И тогда все выбрали царя Ивана Грозного. И пошептавшись кучками, не объявляя вслух, выбрали сына его Ивана. Который еще не знал, что будет сыном Иваном. И нашли подходящее место, где ковер. И нарядили царя Ивана Грозного в нянечкин халат, а на голову надели зимнюю шапку. И потихоньку утащили в котельной кочергу, которая посох царя Ивана Грозного…
Собрались ночью. Позвали заспанного сына Ивана. И гневный царь ударил посохом сына своего Ивана. Ударил и раз, и два, и три…
Наступила тишина, как в картинной галерее. Дети по очереди подходили и трогали согбенную, упавшую на колени фигуру царя Ивана Грозного, ощупывали в ужасе раскрытые его глаза. Его руки, прижимающие к себе голову распростертого на ковре сына Ивана. И закрытые глаза сына Ивана. И неподвижную шею, на которой не билась ни одна жилка. И трогали липкую кровь, которая струилась по голове сына, которая намочила руки царя, которая растекалась по ковру солоноватой, если лизнуть, лужицей.

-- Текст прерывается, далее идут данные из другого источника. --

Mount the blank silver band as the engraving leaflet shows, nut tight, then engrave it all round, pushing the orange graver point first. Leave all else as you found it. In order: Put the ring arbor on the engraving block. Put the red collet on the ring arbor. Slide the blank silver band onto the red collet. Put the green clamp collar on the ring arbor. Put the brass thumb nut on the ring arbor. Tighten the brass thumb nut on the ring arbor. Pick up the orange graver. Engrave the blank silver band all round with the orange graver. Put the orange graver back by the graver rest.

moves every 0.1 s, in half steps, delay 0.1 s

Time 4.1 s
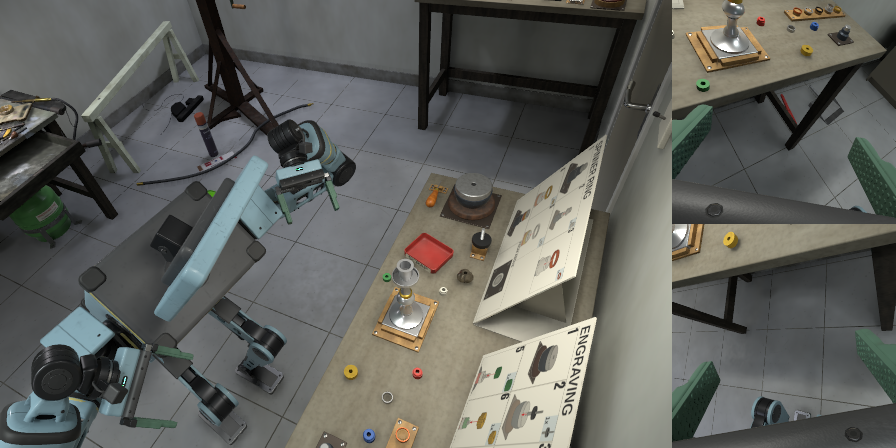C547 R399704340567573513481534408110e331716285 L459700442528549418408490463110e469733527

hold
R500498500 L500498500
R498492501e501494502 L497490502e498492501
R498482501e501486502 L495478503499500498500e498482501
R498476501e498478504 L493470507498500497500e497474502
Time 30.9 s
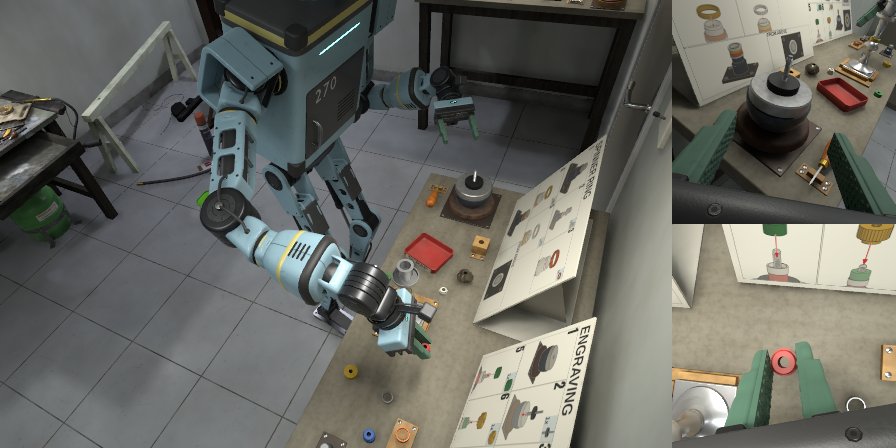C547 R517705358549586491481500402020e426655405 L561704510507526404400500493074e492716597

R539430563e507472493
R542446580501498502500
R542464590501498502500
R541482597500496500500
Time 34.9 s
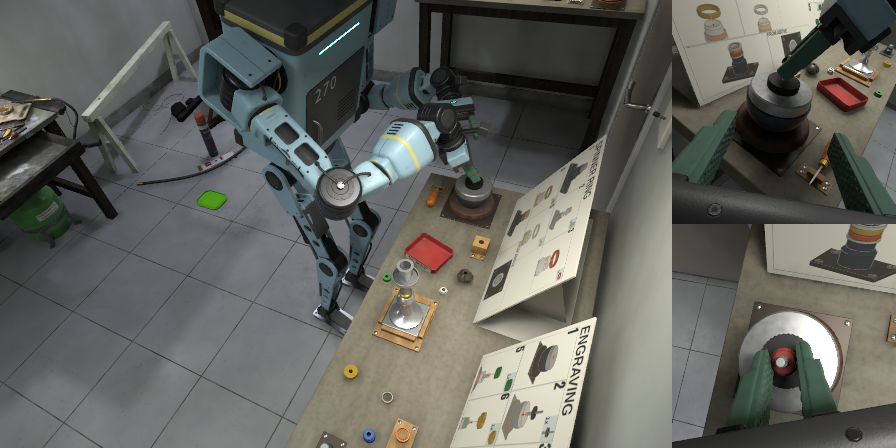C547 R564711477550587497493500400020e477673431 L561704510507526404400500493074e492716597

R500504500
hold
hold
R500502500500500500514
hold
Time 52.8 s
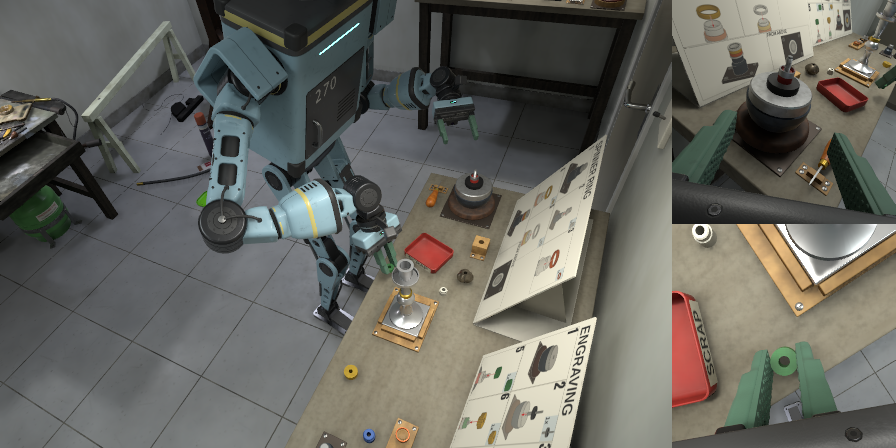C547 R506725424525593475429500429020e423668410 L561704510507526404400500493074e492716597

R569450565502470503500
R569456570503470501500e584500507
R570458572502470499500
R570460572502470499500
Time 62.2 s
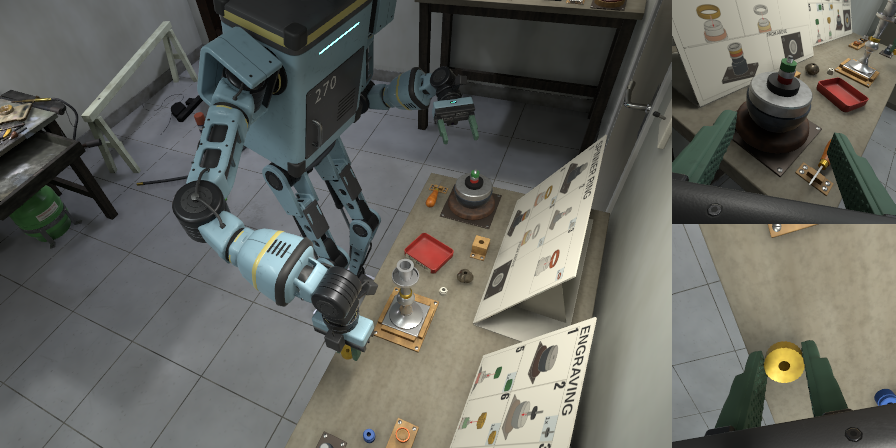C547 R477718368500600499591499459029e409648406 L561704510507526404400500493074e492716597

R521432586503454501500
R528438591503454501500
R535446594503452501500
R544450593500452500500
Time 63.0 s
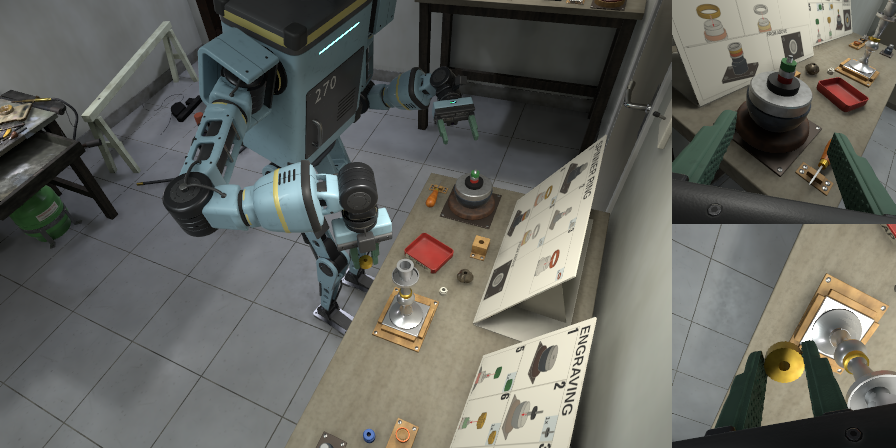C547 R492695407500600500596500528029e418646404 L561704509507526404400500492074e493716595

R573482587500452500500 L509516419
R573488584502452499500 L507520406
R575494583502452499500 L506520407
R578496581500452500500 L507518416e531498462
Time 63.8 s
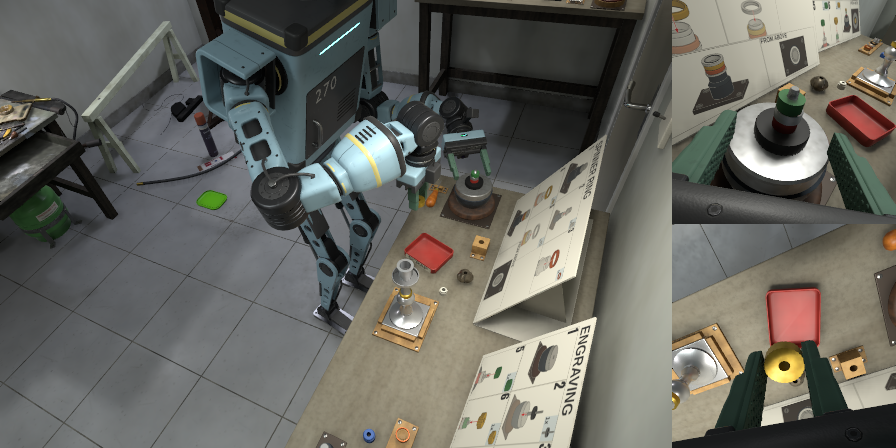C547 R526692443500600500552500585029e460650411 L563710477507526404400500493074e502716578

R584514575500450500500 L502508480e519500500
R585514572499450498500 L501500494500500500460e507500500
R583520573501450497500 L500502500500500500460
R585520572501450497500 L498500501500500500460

Дети завыли от разрывавших их маленькие незрелые души нестерпимых чувств. Детей охватил ужас соприкосновения с истиной. Дети уже почти видели картину.
Тенета для любви
Ее душа не могла любить. Никого. Никого даже на день. Даже на час. Ни разу в ней не вспыхивало той загадочной икры, неизвестно откуда берущейся, от которой занимается пожар сладостного безумья. Не в смысле секса. А платонического чувства, которое в большинстве случаев себе же и во вред. Если это, конечно, любовь, а не самообман себялюбивого рассудка. А любовь – это когда душа на ухо нашептывает.
Хотя какая тут к черту душа?! Какая возвышенность?! В лучшем случае гормональное. В худшем – нарушение адекватного восприятия действительности. То есть опять же мозговое. А мозговое – это то же гормональное.
Когда завравшееся сознание пририсовывает к серенькой сутулой фигурке цветными японскими фломастерами всякие радужные перья, всякие несуществующие достоинства. И даже запах изо рта как бы не существует. Его нет и быть не может, потому что гормоны…
К пятидесяти с этим толкованием природы легко соглашаются. Точнее – смиряются. Потому что все возможные способы гормонального обмана уже исчерпаны. Нету у природы в запасе больше ничего. И эти биохимические слова, выдуманные в часы трагичного рассматривания зеркала, как бальзам на душу. Один идеализм – про любовь – изжит. Другой – про загробную жизнь – пока еще не нужен.
Но Елене-то было вдвое меньше. Даже больше чем вдвое. Двадцать. А сердце ни разу в жизни не затрепыхалось в груди при виде одного единственного, вобравшего в себя все достоинства мира. Не было такого единственного, все были примерно на одно лицо – серенькое, без радужных перьев.
Жить и не любить – это ей было непереносимо. Словно врачебный приговор скорой кончины. Хоть безответно, но полюбить. Хоть с муками или даже унижениями, но ощутить в себе нормальность, которая выделяет человека из мира животных. Полюбить все равно какого!
И вдруг Елена делает открытие. Не ахти какое, с точки зрения пожившего человека. Алкоголь. Свойства его прекрасно изучены. Последствия хорошо известны, поскольку проиллюстрированы множеством непутевых судеб.